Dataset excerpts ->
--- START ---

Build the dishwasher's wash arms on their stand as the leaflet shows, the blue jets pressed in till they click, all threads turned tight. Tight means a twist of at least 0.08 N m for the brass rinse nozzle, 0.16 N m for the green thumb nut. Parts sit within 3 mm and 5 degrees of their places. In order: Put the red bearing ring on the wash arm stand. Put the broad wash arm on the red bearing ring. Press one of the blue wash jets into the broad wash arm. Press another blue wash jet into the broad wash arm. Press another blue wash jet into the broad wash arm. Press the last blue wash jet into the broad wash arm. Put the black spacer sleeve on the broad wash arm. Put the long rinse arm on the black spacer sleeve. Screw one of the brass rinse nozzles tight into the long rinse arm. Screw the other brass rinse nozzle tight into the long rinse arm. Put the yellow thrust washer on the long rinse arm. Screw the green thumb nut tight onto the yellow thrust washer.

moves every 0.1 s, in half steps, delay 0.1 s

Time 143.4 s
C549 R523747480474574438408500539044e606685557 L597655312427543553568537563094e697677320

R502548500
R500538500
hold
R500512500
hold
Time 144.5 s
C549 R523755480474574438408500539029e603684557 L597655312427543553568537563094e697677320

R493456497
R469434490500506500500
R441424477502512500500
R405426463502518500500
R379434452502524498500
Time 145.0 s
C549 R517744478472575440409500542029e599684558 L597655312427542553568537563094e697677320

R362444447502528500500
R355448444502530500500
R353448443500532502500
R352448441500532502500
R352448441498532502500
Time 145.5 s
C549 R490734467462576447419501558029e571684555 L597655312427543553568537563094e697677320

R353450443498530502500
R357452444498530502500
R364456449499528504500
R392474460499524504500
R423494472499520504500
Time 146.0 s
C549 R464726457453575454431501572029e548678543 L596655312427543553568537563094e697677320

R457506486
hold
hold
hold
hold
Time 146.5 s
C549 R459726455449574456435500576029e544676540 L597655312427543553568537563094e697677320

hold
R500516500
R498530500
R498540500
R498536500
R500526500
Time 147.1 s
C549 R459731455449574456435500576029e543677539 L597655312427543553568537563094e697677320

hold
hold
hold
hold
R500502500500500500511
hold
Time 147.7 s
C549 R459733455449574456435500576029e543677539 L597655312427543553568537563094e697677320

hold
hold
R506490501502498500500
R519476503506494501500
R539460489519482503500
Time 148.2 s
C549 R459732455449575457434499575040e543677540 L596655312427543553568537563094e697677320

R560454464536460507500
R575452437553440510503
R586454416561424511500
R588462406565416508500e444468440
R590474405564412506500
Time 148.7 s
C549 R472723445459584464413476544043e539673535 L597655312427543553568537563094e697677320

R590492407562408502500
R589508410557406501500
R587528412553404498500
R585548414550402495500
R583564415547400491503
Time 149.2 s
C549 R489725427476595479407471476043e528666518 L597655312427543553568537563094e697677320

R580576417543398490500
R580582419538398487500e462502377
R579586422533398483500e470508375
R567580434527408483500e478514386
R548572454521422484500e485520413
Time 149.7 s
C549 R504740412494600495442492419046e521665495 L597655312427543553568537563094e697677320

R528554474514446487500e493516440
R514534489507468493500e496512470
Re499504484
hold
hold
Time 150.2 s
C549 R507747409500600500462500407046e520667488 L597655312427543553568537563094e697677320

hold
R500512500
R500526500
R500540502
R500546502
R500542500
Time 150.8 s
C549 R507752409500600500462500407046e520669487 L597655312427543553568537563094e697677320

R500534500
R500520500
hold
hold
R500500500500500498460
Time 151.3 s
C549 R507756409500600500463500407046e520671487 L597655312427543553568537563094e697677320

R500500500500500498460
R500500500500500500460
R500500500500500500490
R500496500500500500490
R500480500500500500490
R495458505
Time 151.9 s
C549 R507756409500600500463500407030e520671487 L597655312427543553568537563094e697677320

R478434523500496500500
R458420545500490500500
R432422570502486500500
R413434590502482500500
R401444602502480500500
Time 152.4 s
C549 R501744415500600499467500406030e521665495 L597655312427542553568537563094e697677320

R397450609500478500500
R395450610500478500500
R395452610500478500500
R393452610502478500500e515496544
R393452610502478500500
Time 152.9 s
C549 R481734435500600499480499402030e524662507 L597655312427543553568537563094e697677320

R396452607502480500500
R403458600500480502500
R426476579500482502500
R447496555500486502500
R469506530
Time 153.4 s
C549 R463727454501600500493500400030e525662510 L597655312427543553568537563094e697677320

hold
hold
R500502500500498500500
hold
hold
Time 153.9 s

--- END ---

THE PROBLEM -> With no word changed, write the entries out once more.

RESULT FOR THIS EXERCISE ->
Build the dishwasher's wash arms on their stand as the leaflet shows, the blue jets pressed in till they click, all threads turned tight. Tight means a twist of at least 0.08 N m for the brass rinse nozzle, 0.16 N m for the green thumb nut. Parts sit within 3 mm and 5 degrees of their places. In order: Put the red bearing ring on the wash arm stand. Put the broad wash arm on the red bearing ring. Press one of the blue wash jets into the broad wash arm. Press another blue wash jet into the broad wash arm. Press another blue wash jet into the broad wash arm. Press the last blue wash jet into the broad wash arm. Put the black spacer sleeve on the broad wash arm. Put the long rinse arm on the black spacer sleeve. Screw one of the brass rinse nozzles tight into the long rinse arm. Screw the other brass rinse nozzle tight into the long rinse arm. Put the yellow thrust washer on the long rinse arm. Screw the green thumb nut tight onto the yellow thrust washer.

moves every 0.1 s, in half steps, delay 0.1 s

Time 143.4 s
C549 R523747480474574438408500539044e606685557 L597655312427543553568537563094e697677320

R502548500
R500538500
hold
R500512500
hold
Time 144.5 s
C549 R523755480474574438408500539029e603684557 L597655312427543553568537563094e697677320

R493456497
R469434490500506500500
R441424477502512500500
R405426463502518500500
R379434452502524498500
Time 145.0 s
C549 R517744478472575440409500542029e599684558 L597655312427542553568537563094e697677320

R362444447502528500500
R355448444502530500500
R353448443500532502500
R352448441500532502500
R352448441498532502500
Time 145.5 s
C549 R490734467462576447419501558029e571684555 L597655312427543553568537563094e697677320

R353450443498530502500
R357452444498530502500
R364456449499528504500
R392474460499524504500
R423494472499520504500
Time 146.0 s
C549 R464726457453575454431501572029e548678543 L596655312427543553568537563094e697677320

R457506486
hold
hold
hold
hold
Time 146.5 s
C549 R459726455449574456435500576029e544676540 L597655312427543553568537563094e697677320

hold
R500516500
R498530500
R498540500
R498536500
R500526500
Time 147.1 s
C549 R459731455449574456435500576029e543677539 L597655312427543553568537563094e697677320

hold
hold
hold
hold
R500502500500500500511
hold
Time 147.7 s
C549 R459733455449574456435500576029e543677539 L597655312427543553568537563094e697677320

hold
hold
R506490501502498500500
R519476503506494501500
R539460489519482503500
Time 148.2 s
C549 R459732455449575457434499575040e543677540 L596655312427543553568537563094e697677320

R560454464536460507500
R575452437553440510503
R586454416561424511500
R588462406565416508500e444468440
R590474405564412506500
Time 148.7 s
C549 R472723445459584464413476544043e539673535 L597655312427543553568537563094e697677320

R590492407562408502500
R589508410557406501500
R587528412553404498500
R585548414550402495500
R583564415547400491503
Time 149.2 s
C549 R489725427476595479407471476043e528666518 L597655312427543553568537563094e697677320

R580576417543398490500
R580582419538398487500e462502377
R579586422533398483500e470508375
R567580434527408483500e478514386
R548572454521422484500e485520413
Time 149.7 s
C549 R504740412494600495442492419046e521665495 L597655312427543553568537563094e697677320

R528554474514446487500e493516440
R514534489507468493500e496512470
Re499504484
hold
hold
Time 150.2 s
C549 R507747409500600500462500407046e520667488 L597655312427543553568537563094e697677320

hold
R500512500
R500526500
R500540502
R500546502
R500542500
Time 150.8 s
C549 R507752409500600500462500407046e520669487 L597655312427543553568537563094e697677320

R500534500
R500520500
hold
hold
R500500500500500498460
Time 151.3 s
C549 R507756409500600500463500407046e520671487 L597655312427543553568537563094e697677320

R500500500500500498460
R500500500500500500460
R500500500500500500490
R500496500500500500490
R500480500500500500490
R495458505
Time 151.9 s
C549 R507756409500600500463500407030e520671487 L597655312427543553568537563094e697677320

R478434523500496500500
R458420545500490500500
R432422570502486500500
R413434590502482500500
R401444602502480500500
Time 152.4 s
C549 R501744415500600499467500406030e521665495 L597655312427542553568537563094e697677320

R397450609500478500500
R395450610500478500500
R395452610500478500500
R393452610502478500500e515496544
R393452610502478500500
Time 152.9 s
C549 R481734435500600499480499402030e524662507 L597655312427543553568537563094e697677320

R396452607502480500500
R403458600500480502500
R426476579500482502500
R447496555500486502500
R469506530
Time 153.4 s
C549 R463727454501600500493500400030e525662510 L597655312427543553568537563094e697677320

hold
hold
R500502500500498500500
hold
hold
Time 153.9 s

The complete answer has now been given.